Beams of light travel at a dizzying 300,000 kilometers per second, making them difficult to manipulate in most cases.
A team of researchers believe they've found a way, developing a method that can bring light to a complete halt.
In a study published in the journal Physical Review Letters, the scientists discovered that two light waves can be tuned to reach an 'exceptional point,' or a point at which they intersect.
When they reach an exceptional point, the light waves come to a standstill.
The team of scientists from the Israel Institute of Technology and Brazil's Institute for Pure and Applied Mathematics said the method works on a wide range of light frequencies and bandwidths, including sound waves.
They said an exceptional point can be created in waveguides, or a metal tube that contains microwaves, by changing what's known as the gain/loss parameters so that the waves intersect and combine into one mode.
In most cases, when beams reach an exceptional point, the light goes out completely, Phys.org noted.
But when these parameters are balanced, the light remains intact, yet it reaches a standstill.
Scientists first discovered that light could be slowed down about 20 years ago, according to the study.
A team of scientists from the Israel Institute of Technology and Brazil's Institute for Pure and Applied Mathematics discovered that the speed of light can be manipulated to come to a halt.
To do it, they tuned two different modes of light to combine into one mode, or 'coalesce'.
In that study, the scientists found that light would slow down when it's caught up in a cloud of 'ultracold' sodium atoms or trapped in 'photonic-crystal' waveguides.
The light could be slowed down, but it didn't come to a complete standstill.
In order for that to happen, the two beams of light have to intersect at an exceptional point.
'In this work, we disclose the relation of the stopped light effect with the phenomenon of the exceptional point,' the researchers wrote in the paper.

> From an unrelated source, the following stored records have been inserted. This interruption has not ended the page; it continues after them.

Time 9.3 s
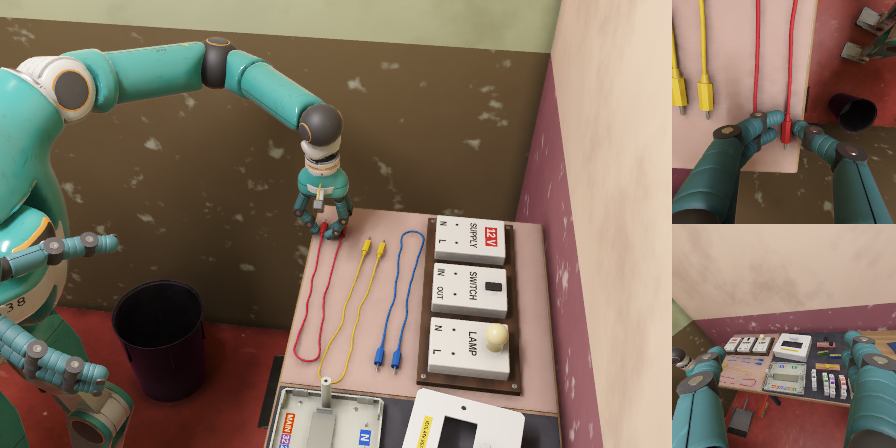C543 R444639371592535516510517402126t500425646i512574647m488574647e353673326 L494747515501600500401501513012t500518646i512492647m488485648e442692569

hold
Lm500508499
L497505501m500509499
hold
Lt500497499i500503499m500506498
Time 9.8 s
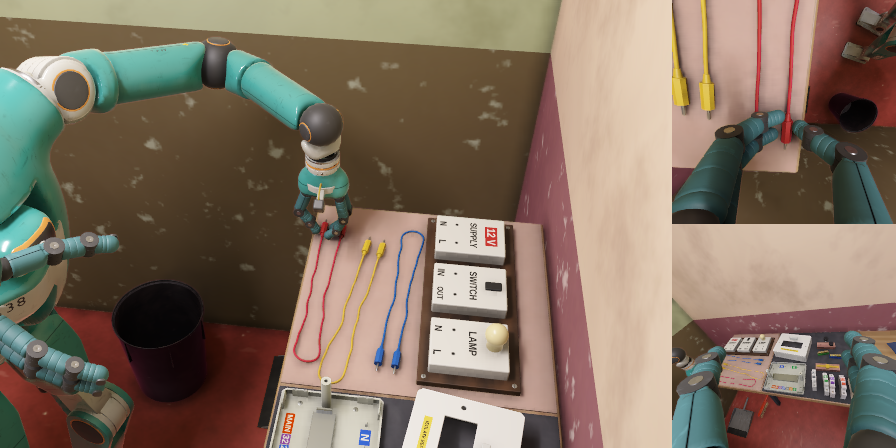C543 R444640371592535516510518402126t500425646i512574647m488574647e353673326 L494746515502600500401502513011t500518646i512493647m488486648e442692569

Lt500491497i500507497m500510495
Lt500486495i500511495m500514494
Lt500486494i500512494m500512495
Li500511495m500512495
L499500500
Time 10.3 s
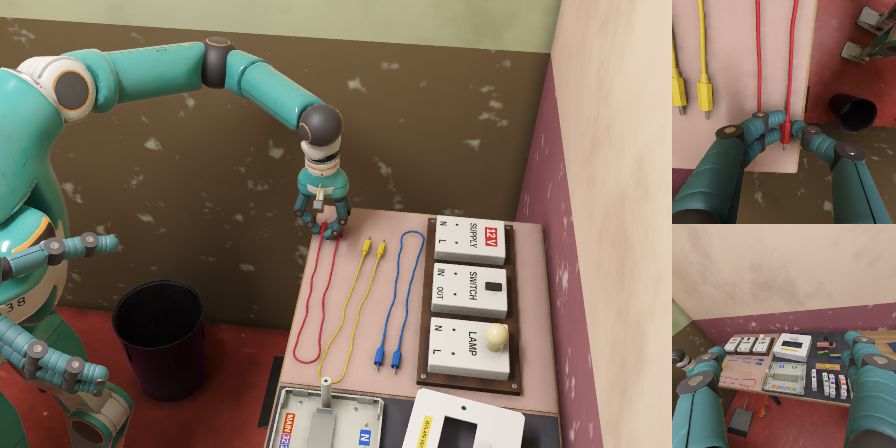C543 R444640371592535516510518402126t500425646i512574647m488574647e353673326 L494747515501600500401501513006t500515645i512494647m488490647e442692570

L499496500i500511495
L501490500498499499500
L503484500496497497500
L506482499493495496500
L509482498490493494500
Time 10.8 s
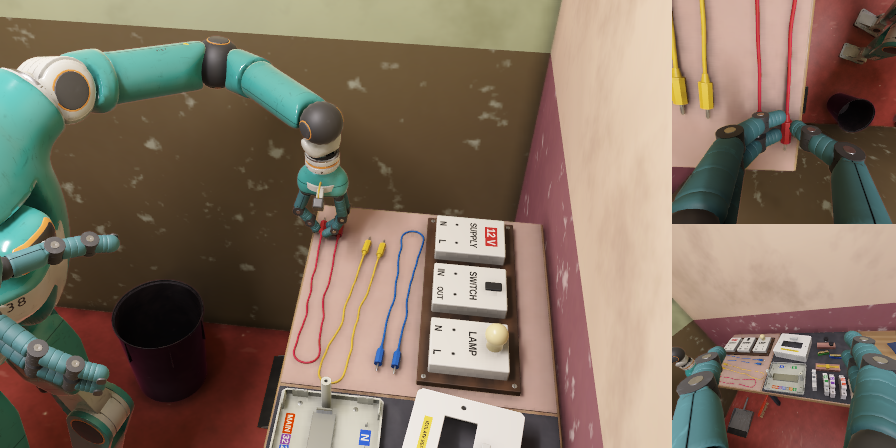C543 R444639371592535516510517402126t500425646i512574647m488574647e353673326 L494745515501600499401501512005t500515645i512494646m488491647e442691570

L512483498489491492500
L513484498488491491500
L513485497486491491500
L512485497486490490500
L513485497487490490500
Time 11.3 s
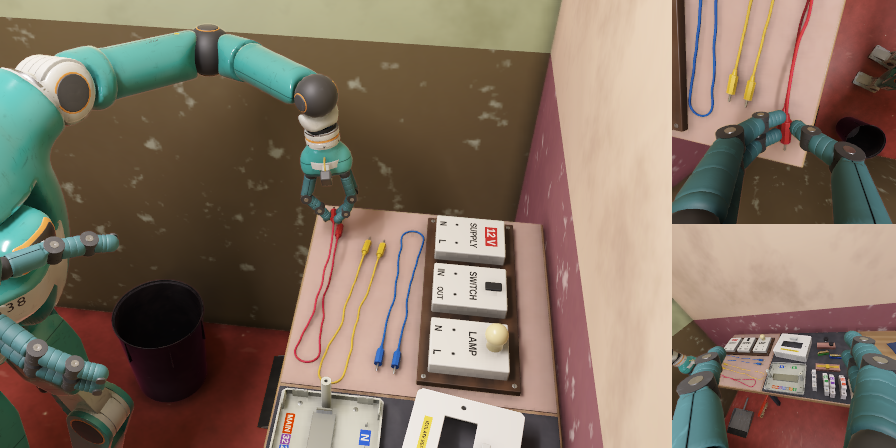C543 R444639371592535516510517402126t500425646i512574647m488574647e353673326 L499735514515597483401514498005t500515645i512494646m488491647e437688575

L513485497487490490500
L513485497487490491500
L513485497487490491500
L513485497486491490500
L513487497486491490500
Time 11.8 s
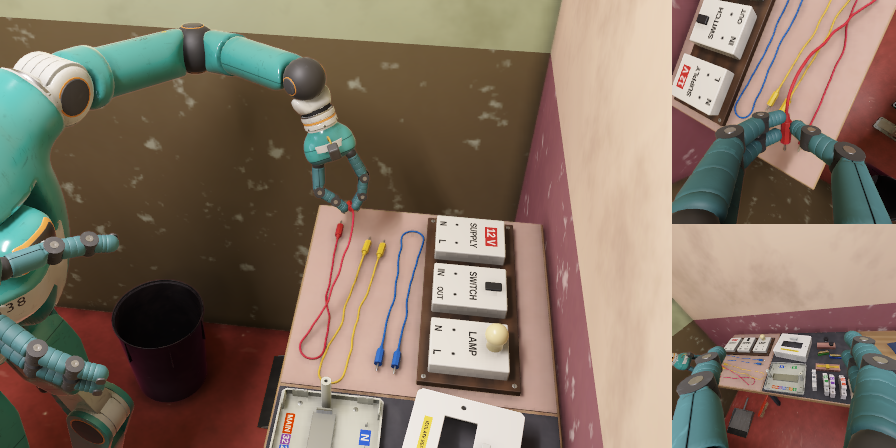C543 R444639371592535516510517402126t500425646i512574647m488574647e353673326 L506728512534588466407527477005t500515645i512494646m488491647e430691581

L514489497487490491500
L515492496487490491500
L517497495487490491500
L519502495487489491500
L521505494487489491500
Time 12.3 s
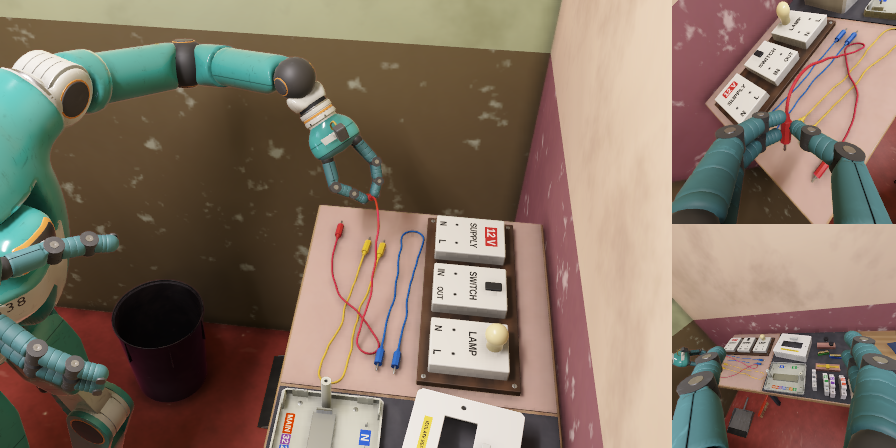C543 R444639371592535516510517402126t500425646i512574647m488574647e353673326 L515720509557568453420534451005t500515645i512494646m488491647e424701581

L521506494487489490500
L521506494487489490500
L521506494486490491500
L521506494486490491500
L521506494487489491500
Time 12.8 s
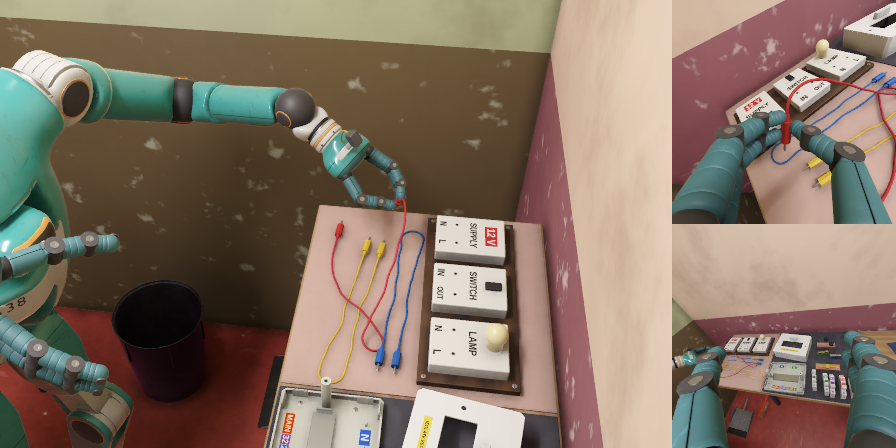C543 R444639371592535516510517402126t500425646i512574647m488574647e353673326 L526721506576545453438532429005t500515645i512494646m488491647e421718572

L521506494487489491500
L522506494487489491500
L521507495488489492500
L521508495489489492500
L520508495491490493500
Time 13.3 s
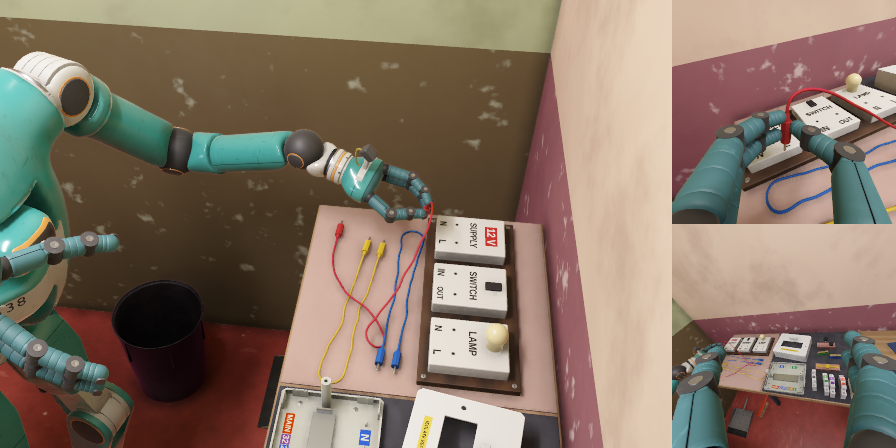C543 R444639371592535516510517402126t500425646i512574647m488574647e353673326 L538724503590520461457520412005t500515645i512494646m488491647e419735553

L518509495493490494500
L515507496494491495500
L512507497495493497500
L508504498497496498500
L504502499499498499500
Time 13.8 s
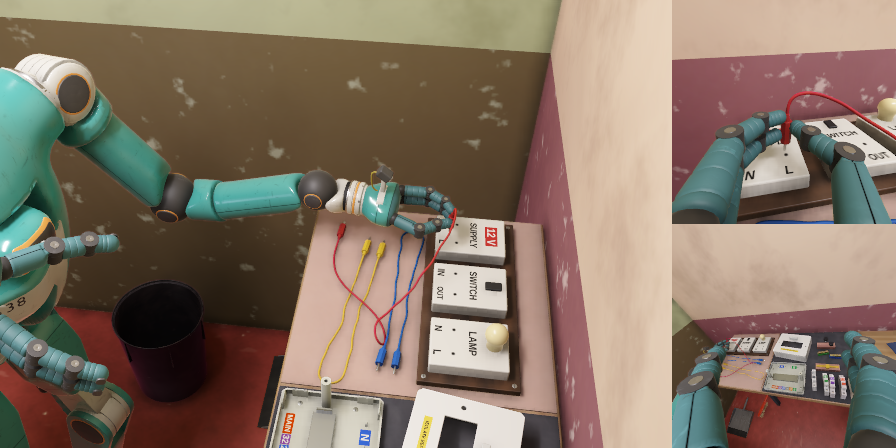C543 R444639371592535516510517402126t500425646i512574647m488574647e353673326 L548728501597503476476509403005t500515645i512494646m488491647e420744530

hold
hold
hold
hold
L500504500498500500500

The light waves can also be manipulated to speed up and reach normal speeds, just by tuning the beams so that their waves gain or lose energy, the scientists noted.
Although the method remains theoretical for now, if a real device is built that can manipulate the speed of light, there could be many applications.
'This result opens conceptually new possibilities for designing slow light devices, which exploit generic properties of the exceptional point and, therefore, may offer much larger freedom for technical implementation and operational capability,' according to the study.